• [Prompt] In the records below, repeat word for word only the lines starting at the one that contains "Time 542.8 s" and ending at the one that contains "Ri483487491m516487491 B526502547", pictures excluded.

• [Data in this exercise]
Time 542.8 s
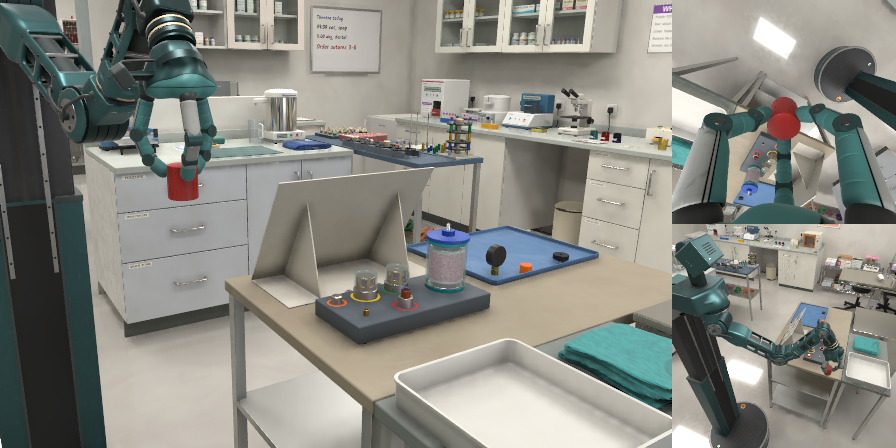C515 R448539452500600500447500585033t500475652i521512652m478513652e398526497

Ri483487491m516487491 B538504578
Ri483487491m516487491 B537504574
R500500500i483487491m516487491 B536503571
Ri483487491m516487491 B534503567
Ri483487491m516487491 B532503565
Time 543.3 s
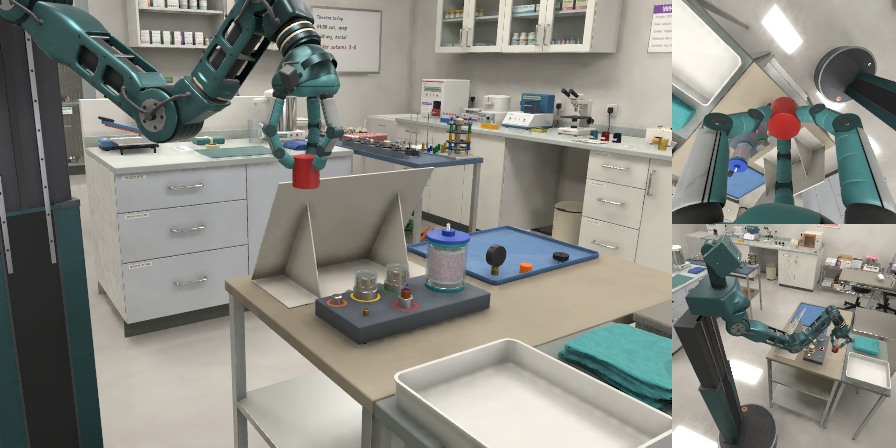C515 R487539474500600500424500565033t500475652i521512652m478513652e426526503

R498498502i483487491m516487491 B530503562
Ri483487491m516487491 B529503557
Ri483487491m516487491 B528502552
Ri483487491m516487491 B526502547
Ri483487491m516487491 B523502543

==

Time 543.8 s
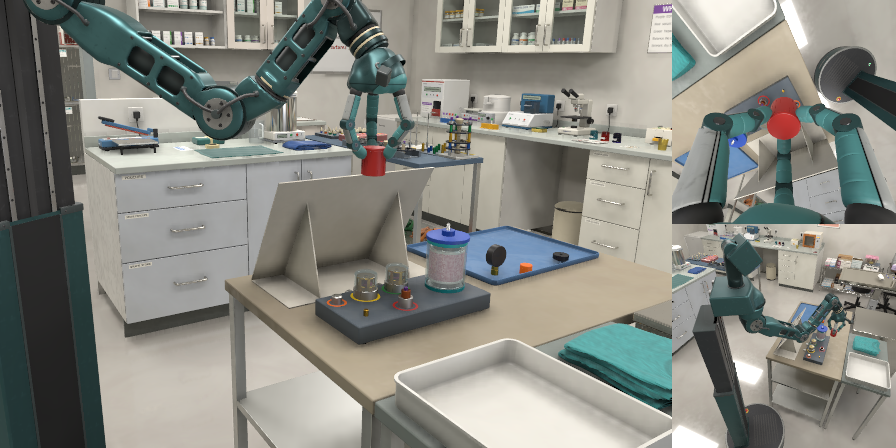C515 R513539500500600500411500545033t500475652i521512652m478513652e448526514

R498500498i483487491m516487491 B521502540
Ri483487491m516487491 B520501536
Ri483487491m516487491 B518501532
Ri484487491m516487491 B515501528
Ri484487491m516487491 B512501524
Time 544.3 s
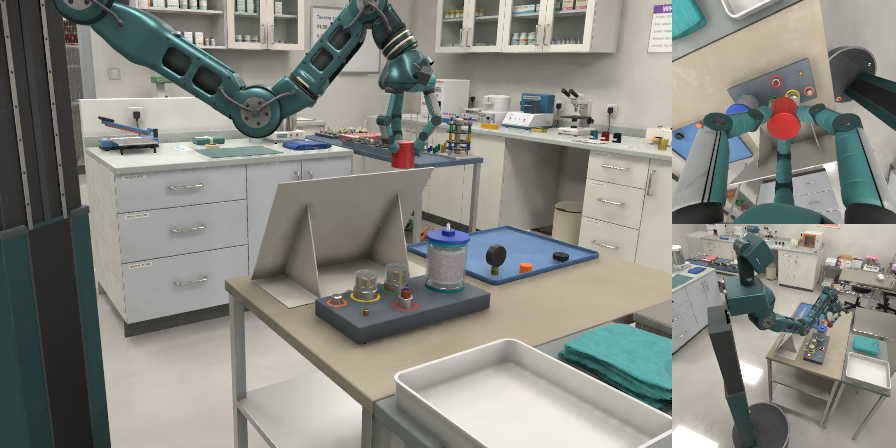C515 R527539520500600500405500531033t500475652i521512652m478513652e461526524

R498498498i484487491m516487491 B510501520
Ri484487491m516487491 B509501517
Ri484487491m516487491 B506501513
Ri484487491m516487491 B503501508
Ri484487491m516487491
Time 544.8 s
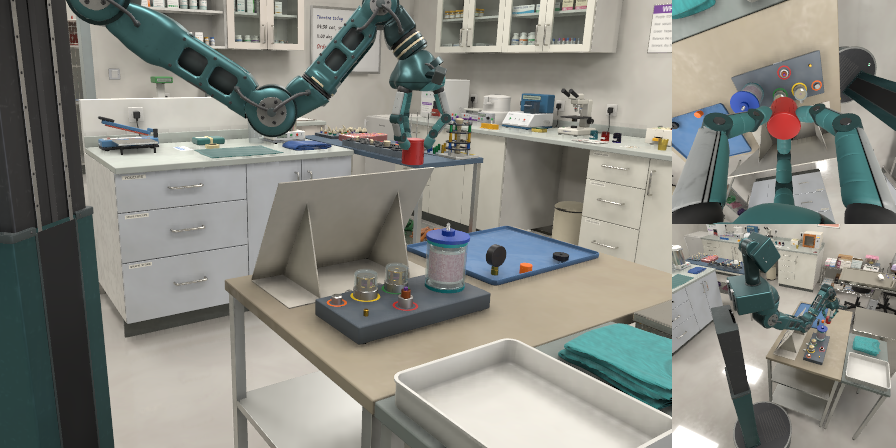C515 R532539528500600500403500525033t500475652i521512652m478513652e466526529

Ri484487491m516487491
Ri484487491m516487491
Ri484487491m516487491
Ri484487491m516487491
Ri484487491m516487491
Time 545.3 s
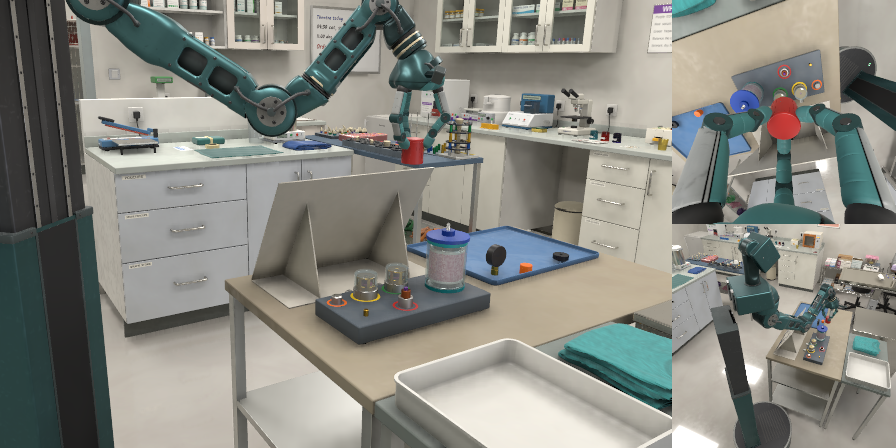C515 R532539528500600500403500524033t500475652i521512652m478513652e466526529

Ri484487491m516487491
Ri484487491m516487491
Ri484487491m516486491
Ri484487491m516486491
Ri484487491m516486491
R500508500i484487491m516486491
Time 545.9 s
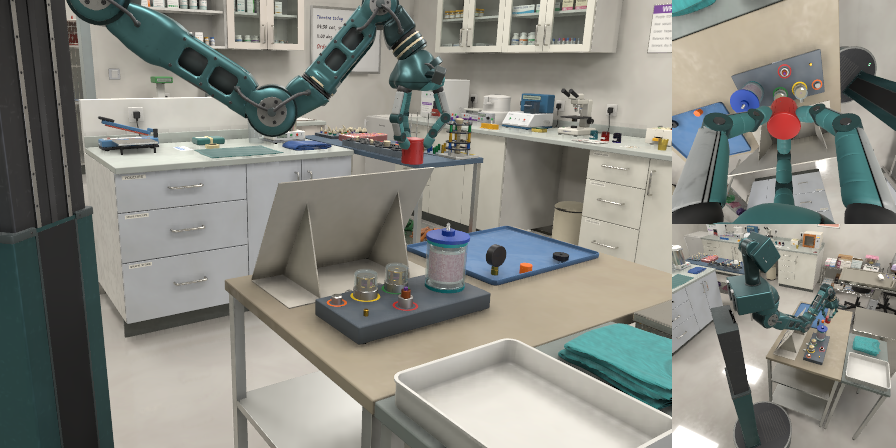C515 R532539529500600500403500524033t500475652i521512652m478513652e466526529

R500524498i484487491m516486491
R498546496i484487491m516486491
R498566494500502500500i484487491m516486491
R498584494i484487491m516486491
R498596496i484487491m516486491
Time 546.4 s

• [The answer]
Time 542.8 s
C515 R448539452500600500447500585033t500475652i521512652m478513652e398526497

Ri483487491m516487491 B538504578
Ri483487491m516487491 B537504574
R500500500i483487491m516487491 B536503571
Ri483487491m516487491 B534503567
Ri483487491m516487491 B532503565
Time 543.3 s
C515 R487539474500600500424500565033t500475652i521512652m478513652e426526503

R498498502i483487491m516487491 B530503562
Ri483487491m516487491 B529503557
Ri483487491m516487491 B528502552
Ri483487491m516487491 B526502547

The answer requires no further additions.